Huawei zdaje się być w trakcie wielkiej ofensywy. Trudno inaczej nazwać głośno komentowany debiut składanego smartfona, który w opinii wielu mediów branżowych oferuje więcej niż rozwiązania konkurencji. Czy Huawei P30 Pro, czyli najmocniejsza wersja flagowca, wyznaczy poprzeczkę jeszcze wyżej?


Ekran to wielka niewiadoma

Informacja wyciekła do sieci za sprawą serwisu DigitalTrends. Smartfon o roboczej nazwie Vogue nie jest w zasadzie niczym nowym (bowiem o jego istnieniu wiadomo już od pewnego czasu), jednak warto już na początku odnotować, że producent nie pozwolił na fotografowanie frontowego panelu. Decyzja jest podyktowana tym, że w chwili obecnej mówimy raczej o jednym z kilku prototypów.
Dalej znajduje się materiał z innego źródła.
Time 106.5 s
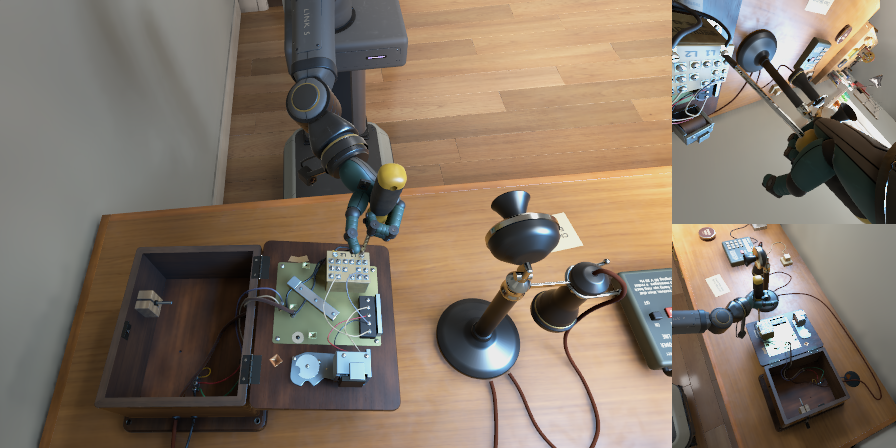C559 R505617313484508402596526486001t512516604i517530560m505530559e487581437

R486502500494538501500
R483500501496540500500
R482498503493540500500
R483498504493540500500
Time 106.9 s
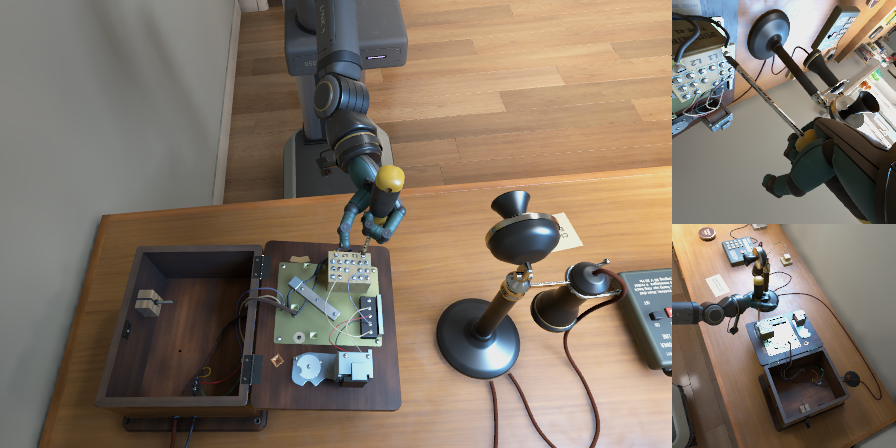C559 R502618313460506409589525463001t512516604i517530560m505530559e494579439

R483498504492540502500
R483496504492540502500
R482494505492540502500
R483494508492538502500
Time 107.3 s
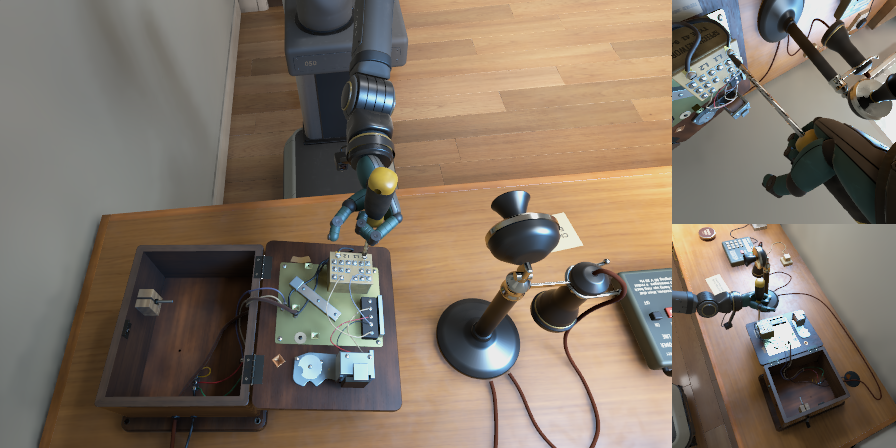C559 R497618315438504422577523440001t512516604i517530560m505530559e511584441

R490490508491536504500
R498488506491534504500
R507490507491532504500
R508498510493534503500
Z tego względu nie wiadomo, jaki będzie ostateczny kształt urządzenia.

Pewniakiem zdaje się być potrójny aparat główny oraz dedykowana wersja ze wsparciem dla sieci 5G. Już podczas premiery Mate X producent z Chin pokazał, że dysponuje odpowiednim modemem. Nie powinno więc dziwić, że to samo lub zbliżone technologicznie rozwiązanie znajdzie się na pokładzie planowanego flagowca. Daje się zauważyć brak portu słuchawkowego 3,5 mm oraz stosunkowo obła obudowa, której krawędzi na pewno nie można określić mianem kanciastych.

Jeśli Huawei dysponuje już prototypami, które na dodatek wyciekają do sieci, to oznacza to, że premiera jest już blisko. Mówi się o marcowej dacie, jednak na ten moment szczegóły wciąż pozostają nieznane. Tak samo jak pełna specyfikacja techniczna, wygląd ekranu oraz sugerowana wycena smartfona. Wydaje się jednak, że jest na co czekać.